剣と剣が交差し、俺は確かに弾いた感触を──。



「──え?」



手応えが、ない。



「が、......がああああっ!?」



弾いたはずのレイピアが、俺の左肩を深々と貫通していた。防御も、回避も、魔力障壁も、全てをすり抜けて。

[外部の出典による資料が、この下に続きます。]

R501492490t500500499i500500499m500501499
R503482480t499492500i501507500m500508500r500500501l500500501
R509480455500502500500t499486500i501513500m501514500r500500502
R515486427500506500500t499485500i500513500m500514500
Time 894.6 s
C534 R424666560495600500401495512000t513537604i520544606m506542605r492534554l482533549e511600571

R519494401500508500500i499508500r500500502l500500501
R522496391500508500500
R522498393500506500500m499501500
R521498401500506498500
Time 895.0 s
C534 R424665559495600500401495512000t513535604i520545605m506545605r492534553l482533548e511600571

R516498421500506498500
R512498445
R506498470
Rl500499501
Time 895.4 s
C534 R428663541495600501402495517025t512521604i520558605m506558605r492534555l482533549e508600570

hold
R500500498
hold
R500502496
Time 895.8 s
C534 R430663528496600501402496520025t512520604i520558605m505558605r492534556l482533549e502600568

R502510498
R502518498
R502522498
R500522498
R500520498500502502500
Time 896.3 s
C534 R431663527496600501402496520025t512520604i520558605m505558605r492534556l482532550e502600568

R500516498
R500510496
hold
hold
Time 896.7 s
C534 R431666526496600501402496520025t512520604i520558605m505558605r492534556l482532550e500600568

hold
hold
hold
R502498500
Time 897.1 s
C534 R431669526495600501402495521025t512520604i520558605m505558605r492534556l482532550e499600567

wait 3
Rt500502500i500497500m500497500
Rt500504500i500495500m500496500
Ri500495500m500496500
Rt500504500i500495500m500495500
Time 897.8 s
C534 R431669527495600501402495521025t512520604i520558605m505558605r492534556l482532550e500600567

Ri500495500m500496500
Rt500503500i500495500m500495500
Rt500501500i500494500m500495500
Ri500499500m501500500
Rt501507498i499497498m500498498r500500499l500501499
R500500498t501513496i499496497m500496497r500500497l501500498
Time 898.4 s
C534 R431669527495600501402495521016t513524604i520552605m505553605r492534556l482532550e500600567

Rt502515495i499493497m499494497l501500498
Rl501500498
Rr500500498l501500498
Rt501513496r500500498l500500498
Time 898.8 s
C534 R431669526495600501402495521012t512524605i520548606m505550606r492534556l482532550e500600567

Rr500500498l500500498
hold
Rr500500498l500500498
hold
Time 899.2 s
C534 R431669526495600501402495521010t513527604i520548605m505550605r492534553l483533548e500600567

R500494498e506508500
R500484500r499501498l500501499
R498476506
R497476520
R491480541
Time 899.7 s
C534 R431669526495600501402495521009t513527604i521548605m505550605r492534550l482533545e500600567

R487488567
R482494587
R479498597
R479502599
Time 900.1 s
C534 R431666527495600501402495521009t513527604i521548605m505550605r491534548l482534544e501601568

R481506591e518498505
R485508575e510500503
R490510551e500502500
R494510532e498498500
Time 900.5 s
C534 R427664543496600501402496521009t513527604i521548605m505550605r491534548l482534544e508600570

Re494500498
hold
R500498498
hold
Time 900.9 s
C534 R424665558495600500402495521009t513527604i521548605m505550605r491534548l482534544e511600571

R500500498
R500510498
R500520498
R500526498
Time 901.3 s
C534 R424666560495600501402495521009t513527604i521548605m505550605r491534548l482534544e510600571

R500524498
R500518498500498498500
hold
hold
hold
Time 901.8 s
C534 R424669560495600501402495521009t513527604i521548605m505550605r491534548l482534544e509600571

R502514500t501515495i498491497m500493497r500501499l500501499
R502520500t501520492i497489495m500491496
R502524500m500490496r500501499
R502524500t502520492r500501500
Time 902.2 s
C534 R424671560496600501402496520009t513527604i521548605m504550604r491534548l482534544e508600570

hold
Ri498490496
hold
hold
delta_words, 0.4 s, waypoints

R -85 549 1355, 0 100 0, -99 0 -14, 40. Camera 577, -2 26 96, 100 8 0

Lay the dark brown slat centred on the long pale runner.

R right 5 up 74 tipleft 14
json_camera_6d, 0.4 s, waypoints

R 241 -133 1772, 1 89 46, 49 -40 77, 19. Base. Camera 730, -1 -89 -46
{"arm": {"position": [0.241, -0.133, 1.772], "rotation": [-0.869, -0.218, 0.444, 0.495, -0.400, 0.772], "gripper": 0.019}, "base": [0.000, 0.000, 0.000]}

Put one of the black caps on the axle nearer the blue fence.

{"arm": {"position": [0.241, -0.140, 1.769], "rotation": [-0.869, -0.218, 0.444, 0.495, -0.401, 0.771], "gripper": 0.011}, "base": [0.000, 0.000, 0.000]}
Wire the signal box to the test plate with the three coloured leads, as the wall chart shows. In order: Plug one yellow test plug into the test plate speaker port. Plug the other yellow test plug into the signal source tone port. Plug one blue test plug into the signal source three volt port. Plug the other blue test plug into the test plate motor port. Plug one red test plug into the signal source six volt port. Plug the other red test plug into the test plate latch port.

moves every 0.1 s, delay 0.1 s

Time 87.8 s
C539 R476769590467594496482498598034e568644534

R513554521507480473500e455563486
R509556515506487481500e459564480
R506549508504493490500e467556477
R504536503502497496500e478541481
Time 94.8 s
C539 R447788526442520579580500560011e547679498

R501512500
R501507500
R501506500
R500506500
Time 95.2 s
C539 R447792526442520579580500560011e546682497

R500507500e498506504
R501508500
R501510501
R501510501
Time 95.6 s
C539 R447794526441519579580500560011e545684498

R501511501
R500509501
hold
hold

「刺さった」という結果だけが、そこに唐突に出現していた。



「ぐ、ぅぅ......ッ!」



「......そんなその場しのぎの剣など、俺には通用しない」



ガルファは冷徹な声色で呟き、無造作に手首を捻る。

レイピアの刃が俺の筋肉と骨を抉り、傷口を無慈悲に広げていく。



「お前は、私たちの理想において、一番の変数だ。......ここで退場してもらおう」



ガルファの左手が、俺の顔にかざされる。



「借りるぞ、ベター」



その掌に集束する、暗黒の魔力。



かつて、円卓第二席ベター=サイプから喰らった、あの『虚無の箱』──世界から隔離される感覚に似ている。



「な、に......ッ!?」



「安心しろ。ベターの術式ほど強力なものではない。殺しはしないさ」



ガルファは淡々と、事務処理のように告げた。



「しかし、10年は静かになってもらおうか」



「や、めろ......ッ!」



俺の視界が、急速に黒く塗りつぶされていく。



意識が泥の中に沈んでいく。



抵抗しようにも、指一本動かせない。



「レイッ!!!」



遠くで、ユキの叫び声が聞こえた。俺は最後の力を振り絞り、必死に目を開ける。



そこには──。



「......あ」



ガルファのレイピアが、駆け寄ろうとしたユキの胸を無残に貫き、その身体を宙に縫い止めている光景があった。



鮮血が舞う。

ユキの瞳から、光が消えていく。



「ア......ァ......」



俺の喉から、声にならない絶望が漏れる。

伸ばした手は誰にも届かず、俺の世界は完全に暗転した。



最後に、ユキが無残に殺される残影だけを、網膜に焼き付けたまま──────。